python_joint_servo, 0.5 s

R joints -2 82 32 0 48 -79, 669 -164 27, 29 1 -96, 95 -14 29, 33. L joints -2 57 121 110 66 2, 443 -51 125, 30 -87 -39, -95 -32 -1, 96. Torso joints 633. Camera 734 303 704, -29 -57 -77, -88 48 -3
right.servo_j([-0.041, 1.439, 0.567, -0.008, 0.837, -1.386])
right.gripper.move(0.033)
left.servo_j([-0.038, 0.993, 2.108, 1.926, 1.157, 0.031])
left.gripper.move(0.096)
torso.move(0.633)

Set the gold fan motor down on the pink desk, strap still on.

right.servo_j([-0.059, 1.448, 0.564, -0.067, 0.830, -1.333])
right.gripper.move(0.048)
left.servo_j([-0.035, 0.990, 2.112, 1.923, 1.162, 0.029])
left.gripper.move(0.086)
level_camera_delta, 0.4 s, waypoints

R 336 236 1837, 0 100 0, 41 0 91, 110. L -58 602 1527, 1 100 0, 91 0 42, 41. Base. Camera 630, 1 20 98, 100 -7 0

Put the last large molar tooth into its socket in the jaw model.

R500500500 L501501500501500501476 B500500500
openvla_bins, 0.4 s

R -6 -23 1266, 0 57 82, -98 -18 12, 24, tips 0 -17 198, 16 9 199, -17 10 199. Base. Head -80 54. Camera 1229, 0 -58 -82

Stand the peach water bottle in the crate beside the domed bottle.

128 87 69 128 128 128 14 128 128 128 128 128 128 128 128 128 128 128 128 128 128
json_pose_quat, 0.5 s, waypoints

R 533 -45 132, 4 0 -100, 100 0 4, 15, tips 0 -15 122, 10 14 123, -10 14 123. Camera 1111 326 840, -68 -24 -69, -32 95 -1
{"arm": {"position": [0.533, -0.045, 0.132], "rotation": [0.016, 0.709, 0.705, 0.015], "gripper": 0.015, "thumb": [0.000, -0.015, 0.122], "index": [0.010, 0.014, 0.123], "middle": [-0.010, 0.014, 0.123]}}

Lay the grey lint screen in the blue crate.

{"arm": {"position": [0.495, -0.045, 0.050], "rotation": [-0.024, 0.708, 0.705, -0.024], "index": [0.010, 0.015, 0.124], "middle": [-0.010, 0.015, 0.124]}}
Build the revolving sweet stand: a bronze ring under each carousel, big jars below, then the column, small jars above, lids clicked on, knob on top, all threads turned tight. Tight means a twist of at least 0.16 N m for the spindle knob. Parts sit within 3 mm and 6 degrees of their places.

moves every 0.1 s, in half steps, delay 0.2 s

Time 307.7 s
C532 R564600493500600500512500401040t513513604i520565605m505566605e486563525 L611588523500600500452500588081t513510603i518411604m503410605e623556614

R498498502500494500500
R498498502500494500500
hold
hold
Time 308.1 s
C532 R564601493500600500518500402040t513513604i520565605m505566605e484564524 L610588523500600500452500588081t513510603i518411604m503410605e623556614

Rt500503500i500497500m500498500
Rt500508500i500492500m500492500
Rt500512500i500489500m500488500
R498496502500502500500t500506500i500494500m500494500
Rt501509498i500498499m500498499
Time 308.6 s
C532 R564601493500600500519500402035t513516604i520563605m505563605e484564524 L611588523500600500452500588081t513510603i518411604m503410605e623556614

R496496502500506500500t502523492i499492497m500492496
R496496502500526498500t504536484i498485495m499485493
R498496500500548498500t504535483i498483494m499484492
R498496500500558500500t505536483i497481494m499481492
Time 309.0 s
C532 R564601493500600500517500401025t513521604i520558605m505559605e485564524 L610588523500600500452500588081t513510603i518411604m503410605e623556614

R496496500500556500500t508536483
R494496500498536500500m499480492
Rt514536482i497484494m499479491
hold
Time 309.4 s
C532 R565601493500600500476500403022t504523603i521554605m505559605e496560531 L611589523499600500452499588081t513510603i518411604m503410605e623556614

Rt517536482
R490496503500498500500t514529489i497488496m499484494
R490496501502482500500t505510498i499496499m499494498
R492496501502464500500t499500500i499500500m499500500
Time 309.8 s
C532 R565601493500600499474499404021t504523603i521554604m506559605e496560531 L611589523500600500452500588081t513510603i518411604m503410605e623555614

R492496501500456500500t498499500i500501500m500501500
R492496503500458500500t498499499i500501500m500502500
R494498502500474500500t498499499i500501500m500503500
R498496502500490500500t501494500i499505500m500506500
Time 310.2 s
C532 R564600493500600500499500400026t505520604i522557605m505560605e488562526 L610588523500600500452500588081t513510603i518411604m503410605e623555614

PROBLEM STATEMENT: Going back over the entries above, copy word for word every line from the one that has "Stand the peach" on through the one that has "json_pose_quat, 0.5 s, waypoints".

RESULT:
Stand the peach water bottle in the crate beside the domed bottle.

128 87 69 128 128 128 14 128 128 128 128 128 128 128 128 128 128 128 128 128 128
json_pose_quat, 0.5 s, waypoints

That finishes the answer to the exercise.